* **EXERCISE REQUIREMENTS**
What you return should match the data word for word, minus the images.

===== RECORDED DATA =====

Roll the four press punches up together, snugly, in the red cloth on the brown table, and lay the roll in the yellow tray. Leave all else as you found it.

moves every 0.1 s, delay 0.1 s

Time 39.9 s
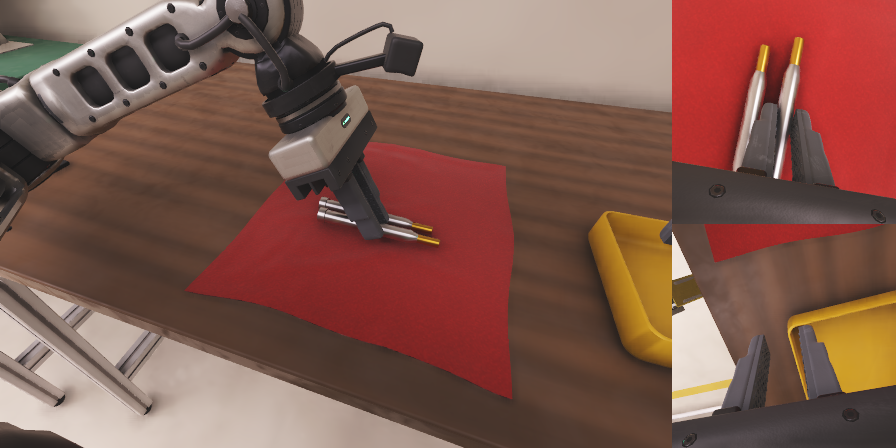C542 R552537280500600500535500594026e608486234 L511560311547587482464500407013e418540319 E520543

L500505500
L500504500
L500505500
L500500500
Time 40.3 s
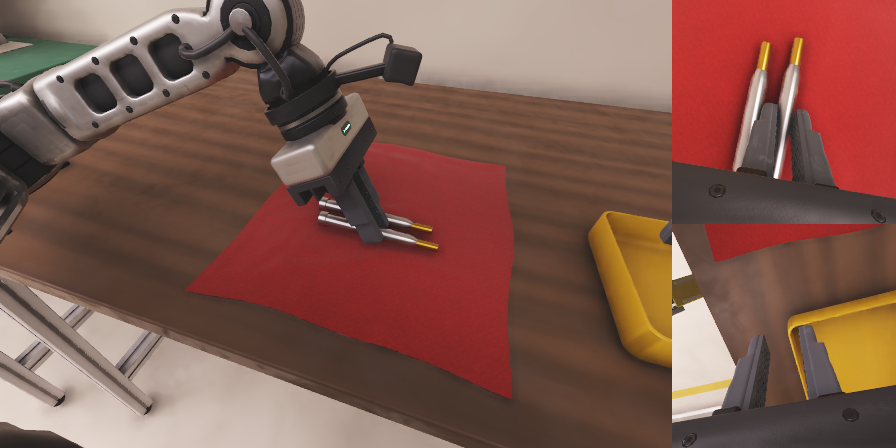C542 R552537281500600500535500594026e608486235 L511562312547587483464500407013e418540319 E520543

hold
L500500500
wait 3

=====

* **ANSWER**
Roll the four press punches up together, snugly, in the red cloth on the brown table, and lay the roll in the yellow tray. Leave all else as you found it.

moves every 0.1 s, delay 0.1 s

Time 39.9 s
C542 R552537280500600500535500594026e608486234 L511560311547587482464500407013e418540319 E520543

L500505500
L500504500
L500505500
L500500500
Time 40.3 s
C542 R552537281500600500535500594026e608486235 L511562312547587483464500407013e418540319 E520543

hold
L500500500
wait 3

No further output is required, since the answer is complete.